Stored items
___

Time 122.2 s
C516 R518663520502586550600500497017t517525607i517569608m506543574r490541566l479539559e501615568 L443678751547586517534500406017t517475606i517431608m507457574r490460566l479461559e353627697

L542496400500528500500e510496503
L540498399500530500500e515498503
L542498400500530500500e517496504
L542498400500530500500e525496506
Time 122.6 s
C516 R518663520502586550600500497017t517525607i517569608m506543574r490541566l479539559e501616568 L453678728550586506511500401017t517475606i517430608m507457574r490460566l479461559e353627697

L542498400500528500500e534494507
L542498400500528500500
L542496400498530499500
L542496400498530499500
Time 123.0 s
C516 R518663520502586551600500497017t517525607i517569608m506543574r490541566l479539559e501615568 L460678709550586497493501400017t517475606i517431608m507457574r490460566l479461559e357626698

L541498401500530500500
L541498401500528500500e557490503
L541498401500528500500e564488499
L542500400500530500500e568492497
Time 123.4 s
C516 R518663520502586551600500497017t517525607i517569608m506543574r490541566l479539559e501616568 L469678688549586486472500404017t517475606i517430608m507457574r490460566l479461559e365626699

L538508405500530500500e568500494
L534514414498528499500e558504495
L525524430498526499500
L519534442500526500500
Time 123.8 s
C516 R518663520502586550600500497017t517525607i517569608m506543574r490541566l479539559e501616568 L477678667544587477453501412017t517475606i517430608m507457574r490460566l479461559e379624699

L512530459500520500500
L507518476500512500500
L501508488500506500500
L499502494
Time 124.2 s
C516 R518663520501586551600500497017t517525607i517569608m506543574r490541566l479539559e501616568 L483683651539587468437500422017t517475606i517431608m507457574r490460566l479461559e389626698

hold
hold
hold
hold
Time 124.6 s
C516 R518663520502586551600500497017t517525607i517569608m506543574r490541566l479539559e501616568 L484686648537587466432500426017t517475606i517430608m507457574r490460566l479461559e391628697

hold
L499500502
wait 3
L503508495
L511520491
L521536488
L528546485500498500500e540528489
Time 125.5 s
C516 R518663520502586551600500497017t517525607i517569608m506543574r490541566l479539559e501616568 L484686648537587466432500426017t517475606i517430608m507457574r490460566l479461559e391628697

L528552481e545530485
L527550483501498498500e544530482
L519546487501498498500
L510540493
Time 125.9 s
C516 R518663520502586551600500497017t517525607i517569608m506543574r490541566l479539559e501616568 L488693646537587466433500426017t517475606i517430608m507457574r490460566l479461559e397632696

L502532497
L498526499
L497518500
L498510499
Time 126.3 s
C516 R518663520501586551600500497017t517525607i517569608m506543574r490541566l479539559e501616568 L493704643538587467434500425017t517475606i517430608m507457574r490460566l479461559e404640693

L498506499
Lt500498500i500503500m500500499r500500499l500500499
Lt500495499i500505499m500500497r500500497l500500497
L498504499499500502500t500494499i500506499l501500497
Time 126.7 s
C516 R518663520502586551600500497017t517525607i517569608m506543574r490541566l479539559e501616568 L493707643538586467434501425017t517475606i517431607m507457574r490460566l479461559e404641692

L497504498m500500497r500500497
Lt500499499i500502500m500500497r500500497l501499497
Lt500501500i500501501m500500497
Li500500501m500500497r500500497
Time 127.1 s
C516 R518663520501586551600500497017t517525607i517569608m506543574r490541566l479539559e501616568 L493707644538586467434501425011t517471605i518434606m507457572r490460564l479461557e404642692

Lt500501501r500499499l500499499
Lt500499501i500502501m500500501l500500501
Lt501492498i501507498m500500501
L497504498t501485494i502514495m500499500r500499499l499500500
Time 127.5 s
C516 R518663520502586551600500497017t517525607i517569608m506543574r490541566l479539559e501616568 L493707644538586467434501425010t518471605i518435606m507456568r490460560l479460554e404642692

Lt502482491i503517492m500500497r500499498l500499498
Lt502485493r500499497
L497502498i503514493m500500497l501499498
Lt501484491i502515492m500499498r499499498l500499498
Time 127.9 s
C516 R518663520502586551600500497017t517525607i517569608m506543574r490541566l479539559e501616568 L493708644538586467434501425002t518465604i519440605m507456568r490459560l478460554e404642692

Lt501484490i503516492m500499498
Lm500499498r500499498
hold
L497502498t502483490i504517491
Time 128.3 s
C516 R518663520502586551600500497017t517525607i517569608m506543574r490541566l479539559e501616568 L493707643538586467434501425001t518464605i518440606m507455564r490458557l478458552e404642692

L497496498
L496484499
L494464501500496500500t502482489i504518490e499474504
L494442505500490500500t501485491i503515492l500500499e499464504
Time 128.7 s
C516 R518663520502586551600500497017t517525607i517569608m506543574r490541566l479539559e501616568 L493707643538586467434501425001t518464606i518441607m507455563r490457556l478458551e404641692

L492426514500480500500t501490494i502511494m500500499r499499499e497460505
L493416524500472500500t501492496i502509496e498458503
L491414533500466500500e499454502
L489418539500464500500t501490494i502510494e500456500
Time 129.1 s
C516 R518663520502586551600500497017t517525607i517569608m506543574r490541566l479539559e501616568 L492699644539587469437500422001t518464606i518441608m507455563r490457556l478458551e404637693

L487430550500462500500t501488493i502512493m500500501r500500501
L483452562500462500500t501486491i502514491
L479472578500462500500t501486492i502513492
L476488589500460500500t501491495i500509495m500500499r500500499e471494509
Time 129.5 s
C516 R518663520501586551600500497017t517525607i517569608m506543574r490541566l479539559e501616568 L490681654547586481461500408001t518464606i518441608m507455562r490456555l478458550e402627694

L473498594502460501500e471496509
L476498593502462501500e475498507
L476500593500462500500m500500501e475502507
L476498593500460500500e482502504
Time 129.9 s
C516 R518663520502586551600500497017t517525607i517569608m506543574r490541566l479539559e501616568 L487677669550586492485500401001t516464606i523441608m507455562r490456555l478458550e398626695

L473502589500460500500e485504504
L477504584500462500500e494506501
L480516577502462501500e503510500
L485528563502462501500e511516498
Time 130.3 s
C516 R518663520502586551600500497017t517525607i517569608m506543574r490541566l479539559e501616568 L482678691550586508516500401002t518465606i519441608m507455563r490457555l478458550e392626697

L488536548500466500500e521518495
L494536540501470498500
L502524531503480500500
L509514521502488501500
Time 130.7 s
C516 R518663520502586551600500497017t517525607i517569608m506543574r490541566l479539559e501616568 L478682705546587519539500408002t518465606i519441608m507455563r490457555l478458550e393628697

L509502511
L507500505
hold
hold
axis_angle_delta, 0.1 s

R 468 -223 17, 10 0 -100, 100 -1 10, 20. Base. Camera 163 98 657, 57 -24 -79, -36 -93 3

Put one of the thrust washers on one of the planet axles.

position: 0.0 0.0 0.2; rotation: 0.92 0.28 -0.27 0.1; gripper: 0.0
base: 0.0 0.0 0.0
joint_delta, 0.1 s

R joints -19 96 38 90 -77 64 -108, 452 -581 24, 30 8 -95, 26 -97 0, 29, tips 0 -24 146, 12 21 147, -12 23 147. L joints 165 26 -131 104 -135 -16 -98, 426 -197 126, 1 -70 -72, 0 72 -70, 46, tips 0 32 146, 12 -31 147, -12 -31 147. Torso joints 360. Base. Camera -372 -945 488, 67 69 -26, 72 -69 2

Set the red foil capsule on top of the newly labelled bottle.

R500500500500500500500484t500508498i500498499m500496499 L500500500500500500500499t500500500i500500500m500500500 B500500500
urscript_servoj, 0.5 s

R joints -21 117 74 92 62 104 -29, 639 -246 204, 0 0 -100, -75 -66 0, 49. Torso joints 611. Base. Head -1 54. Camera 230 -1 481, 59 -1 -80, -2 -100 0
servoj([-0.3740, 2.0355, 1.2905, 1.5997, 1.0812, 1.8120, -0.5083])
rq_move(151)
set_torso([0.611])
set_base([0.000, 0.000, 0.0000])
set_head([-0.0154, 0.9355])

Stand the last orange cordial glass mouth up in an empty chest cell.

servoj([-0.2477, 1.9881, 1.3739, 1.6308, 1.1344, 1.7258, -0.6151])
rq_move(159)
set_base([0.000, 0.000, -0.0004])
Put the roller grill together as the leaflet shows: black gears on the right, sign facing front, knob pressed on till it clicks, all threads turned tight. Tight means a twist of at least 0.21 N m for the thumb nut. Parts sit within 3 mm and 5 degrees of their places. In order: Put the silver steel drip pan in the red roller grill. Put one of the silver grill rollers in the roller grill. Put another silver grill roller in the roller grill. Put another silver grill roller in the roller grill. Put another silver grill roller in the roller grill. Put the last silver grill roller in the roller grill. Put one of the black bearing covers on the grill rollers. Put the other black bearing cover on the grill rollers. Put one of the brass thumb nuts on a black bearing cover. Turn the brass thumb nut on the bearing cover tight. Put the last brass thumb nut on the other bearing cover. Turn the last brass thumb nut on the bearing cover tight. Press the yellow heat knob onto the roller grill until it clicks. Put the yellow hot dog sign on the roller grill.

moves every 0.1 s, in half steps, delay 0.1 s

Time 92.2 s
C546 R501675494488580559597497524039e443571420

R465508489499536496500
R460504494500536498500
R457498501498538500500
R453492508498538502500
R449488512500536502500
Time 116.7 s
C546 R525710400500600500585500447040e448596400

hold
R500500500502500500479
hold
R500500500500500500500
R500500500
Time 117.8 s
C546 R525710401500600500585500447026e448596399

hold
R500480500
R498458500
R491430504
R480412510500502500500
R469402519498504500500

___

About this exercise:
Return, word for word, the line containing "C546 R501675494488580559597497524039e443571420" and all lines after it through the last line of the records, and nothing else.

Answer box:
C546 R501675494488580559597497524039e443571420

R465508489499536496500
R460504494500536498500
R457498501498538500500
R453492508498538502500
R449488512500536502500
Time 116.7 s
C546 R525710400500600500585500447040e448596400

hold
R500500500502500500479
hold
R500500500500500500500
R500500500
Time 117.8 s
C546 R525710401500600500585500447026e448596399

hold
R500480500
R498458500
R491430504
R480412510500502500500
R469402519498504500500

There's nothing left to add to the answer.